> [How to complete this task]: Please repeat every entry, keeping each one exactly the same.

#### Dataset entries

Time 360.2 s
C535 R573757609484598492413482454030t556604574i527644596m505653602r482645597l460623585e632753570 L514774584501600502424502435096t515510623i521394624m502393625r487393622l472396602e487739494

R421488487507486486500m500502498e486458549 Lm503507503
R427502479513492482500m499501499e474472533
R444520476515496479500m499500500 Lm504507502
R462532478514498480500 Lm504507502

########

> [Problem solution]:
Time 360.2 s
C535 R573757609484598492413482454030t556604574i527644596m505653602r482645597l460623585e632753570 L514774584501600502424502435096t515510623i521394624m502393625r487393622l472396602e487739494

R421488487507486486500m500502498e486458549 Lm503507503
R427502479513492482500m499501499e474472533
R444520476515496479500m499500500 Lm504507502
R462532478514498480500 Lm504507502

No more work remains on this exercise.